Der Mord an Haushofer und seine Kameraden in einer Grünanlage unweit des Gefängnisses an der Lehrter Straße geschah unmittelbar vor Kriegsende, als schon die Rote Armee in den Berliner Außenbezirke stand. Hitlers SS-Schergen hatten die auf Befreiung hoffenden Gefangenen mit der Lüge zu beruhigen versucht, dass sie ins Gestapo-Gefängnis in der Prinz-Albrecht-Straße verlegt werden. Doch dann wurde einer nach dem anderen durch Genick- und Kopfschüsse ermordet. Unter ihnen waren Albrecht Graf von Bernstorff, Klaus Bonhoeffer, Karl Ludwig Freiherr von und zu Guttenberg, Albrecht Haushofer und weitere prominente Gegner des NS-Regimes. Den Mördern ist nichts geschehen. Sie brachten sich entweder selber um oder tauchten mit falschem Namen unter und starteten neue Karrieren. Ermittlungsverfahren der Westberliner Justiz wegen der Morde zwischen dem 22. und 24. April 1945 führten nicht zur Anklageerhebung. Die Ursache dafür lässt sich nicht rekonstruieren, die Akten der Staatanwaltschaft wurden nicht an das Landesarchiv abgegeben und gelten als verschollen. Der Ausgang des Verfahrens ist eines von vielen Beispielen für die Milde und Nachsicht westdeutscher Gerichte in der Nachkriegszeit für Nazimörder und Blutrichter, die sich damit herausredeten und Verständnis erhielten, sie hätten nur nach Befehl gehandelt und außerdem könne heute nicht Unrecht sein, was damals Recht war.
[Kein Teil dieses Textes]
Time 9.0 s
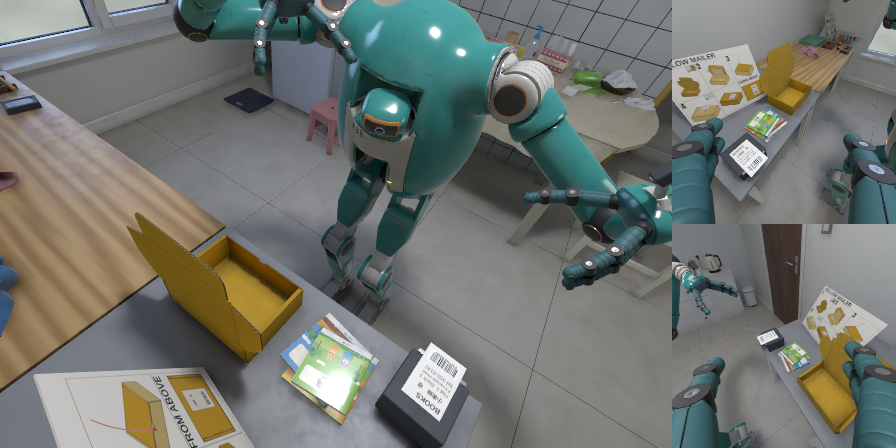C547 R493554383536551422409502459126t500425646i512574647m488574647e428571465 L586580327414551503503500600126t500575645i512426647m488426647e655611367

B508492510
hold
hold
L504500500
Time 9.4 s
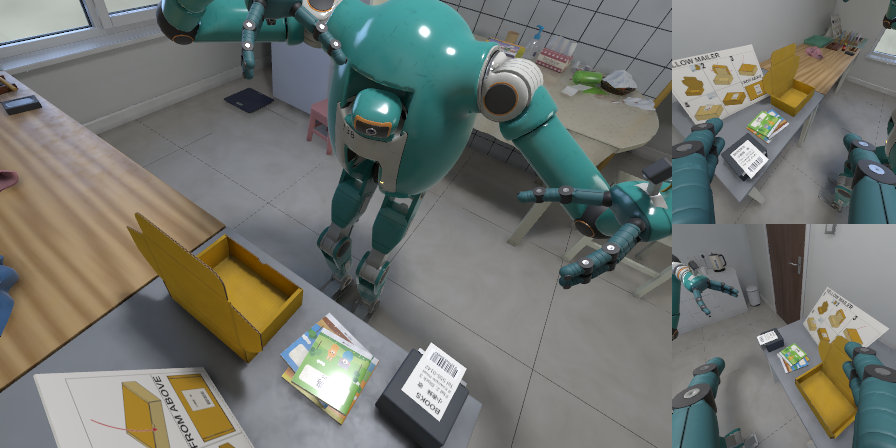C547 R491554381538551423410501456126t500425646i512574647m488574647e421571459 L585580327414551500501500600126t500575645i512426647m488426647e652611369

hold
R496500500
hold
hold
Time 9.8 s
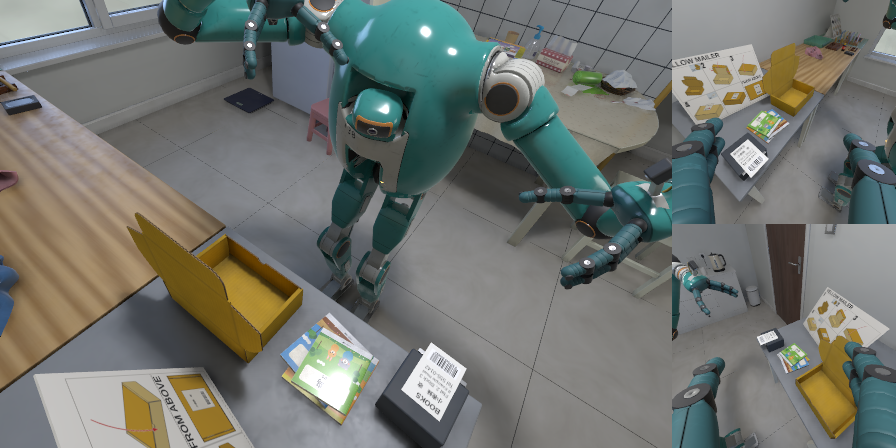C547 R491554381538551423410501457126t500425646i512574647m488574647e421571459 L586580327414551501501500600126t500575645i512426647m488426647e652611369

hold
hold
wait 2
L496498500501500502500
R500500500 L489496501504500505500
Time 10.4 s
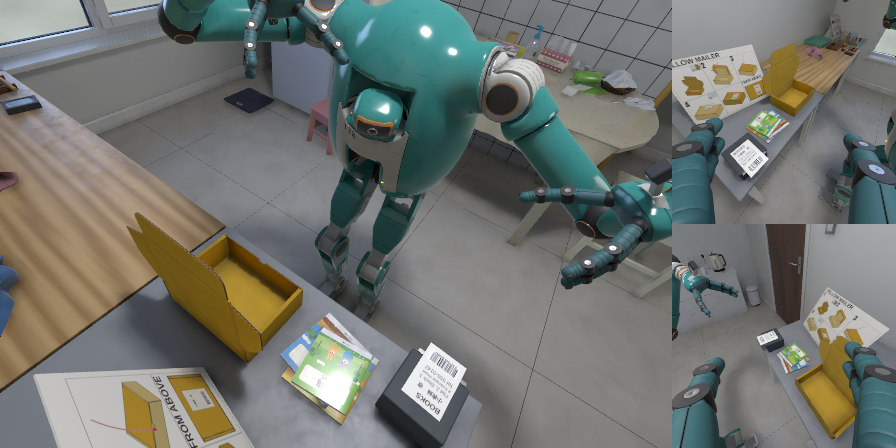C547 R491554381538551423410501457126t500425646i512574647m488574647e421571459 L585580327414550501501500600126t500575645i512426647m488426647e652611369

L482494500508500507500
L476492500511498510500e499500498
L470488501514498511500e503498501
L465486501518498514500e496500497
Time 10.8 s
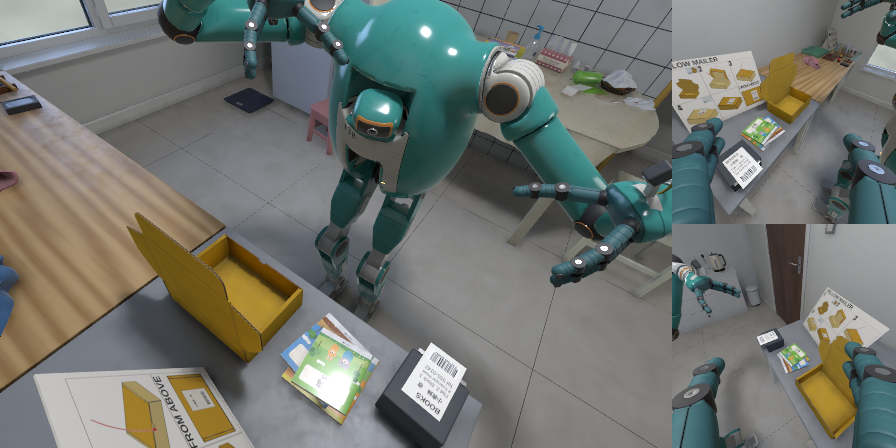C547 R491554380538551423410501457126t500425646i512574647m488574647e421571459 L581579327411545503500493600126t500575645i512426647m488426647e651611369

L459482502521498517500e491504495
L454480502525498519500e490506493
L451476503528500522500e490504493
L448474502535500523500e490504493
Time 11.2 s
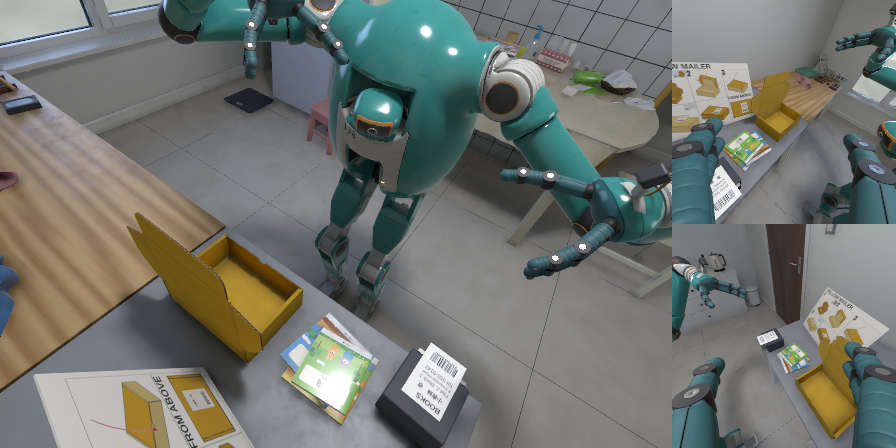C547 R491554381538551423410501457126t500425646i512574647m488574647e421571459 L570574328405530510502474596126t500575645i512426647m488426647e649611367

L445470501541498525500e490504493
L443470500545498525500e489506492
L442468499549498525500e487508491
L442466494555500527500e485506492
Albrecht Haushofers Bronzebüste im Spreebogen ist ein Werk des Bildhauers Josef Nalépa. Auf dem Sockel sind drei seiner Sonette zu lesen. Eines schildert, wie die Deutschen dem Rattenfänger Hitler bis ins Verderben folgen, im zweiten sagt er, warum er nicht geflohen ist, als er es noch konnte, und das dritte setzt sich mit der eigenen Schuld auseinander. "Ich klage mich in meinem Herzen an: / Ich habe mein Gewissen lang betrogen, / Ich hab mich selbst und andere belogen - / Ich kannte früh des Jammers ganze Bahn. / Ich hab gewarnt - nicht hart genug und klar! / Und heute weiß ich, was ich schuldig war". Von den Gebäuden des aus der Kaiserzeit stammenden Gefängnisses und dem Park am damaligen Lehrter Bahnhof, in dem die Morde geschahen, ist nichts mehr übrig. Lediglich haben die ehemaligen Gefängnismauern die Zeiten überstanden und sind jetzt als Teil eines Geschichtsparks zu sehen.